A decir verdad asisto totalmente impávido a la lectura, y las imágenes suenan casi como suaves cachetadas, pellizcones como para saberme despierto. Es todo tan desopilante —y sin embargo tan probable, a pesar del absurdo—, que comprendemos al instante que allí, mediante la alquimia de la palabra, reside el misterio de la escritura.
Los cuatro elementos se hacen presentes.
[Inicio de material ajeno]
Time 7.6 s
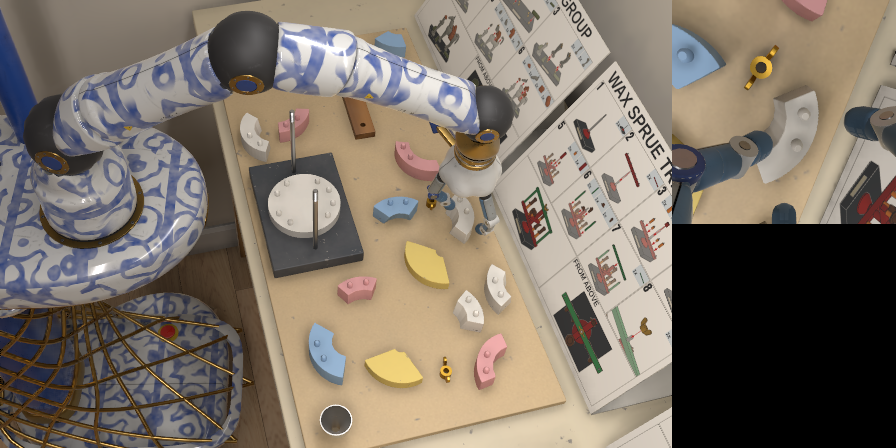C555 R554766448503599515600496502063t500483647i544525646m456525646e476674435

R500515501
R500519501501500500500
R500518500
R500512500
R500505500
El fuego amenazará a desparramarse por toda la edificación y arrasar con todo, con la memoria de los antepasados y la memoria de los presentes.
Las estatuas son otro elemento importante, puesto que es lo que, en alguna medida, no sirve para nada, y sin embargo hay varios hechos en su torno, el primero del cual nos muestra la imagen al natural de un cuerpo, sobre todo femenino, al que algunos de los primos se estrecharán y dejarán volar su imaginación y excitación. El concepto de estatua refiere a personas que expresan muy poco sus sentimientos o permanecen muy quietas, de allí la supuesta frialdad, desmentida aquí, ya que las estatuas cambian de mirada según los hechos que suceden, se avergüenzan o se entristecen. (“La cosa está quieta como rulo de estatua” —me comentó un amigo, esta mañana, y era por estar desempleado—.)
El agua, ya sea el llanto, como la lluvia, también estará presente (además de la referencia a los tres ríos que deberá cruzar a nado Federico para llegar hasta donde está la guerrilla). El llanto descontrolado de Oliverio, que puede comenzar porque sí nomás y seguir hasta regar las plantas, por ejemplo, es otra muestra de lo que se no se puede controlar, como los ríos subterráneos. En realidad “el niño llora porque está angustiado”, diagnostica el médico (el que luego es ridiculizado por creer que puede existir un virus de la angustia o de la claustrofobia), y el narrador (y la autora, por supuesto) se regodea en la palabra angustia, y sobre todo en la raíz ANG.
“Yo seguí jugando con la palabra, como con una estatua nueva. Me gustaba acariciarle amorosamente los bordes, tocarla, pasarle la lengua por los costados, sorbérmela como si fuera de miel. La angustia era una dama nueva en el jardín y se la reverenciaba un poco…” (p. 58)
Y la falta de lluvia nos trae un personaje que podría estar, perfectamente, en un cuento de García Márquez, un señor “que dice que hace llover mirando las nubes y apretándolas con unos rayos”.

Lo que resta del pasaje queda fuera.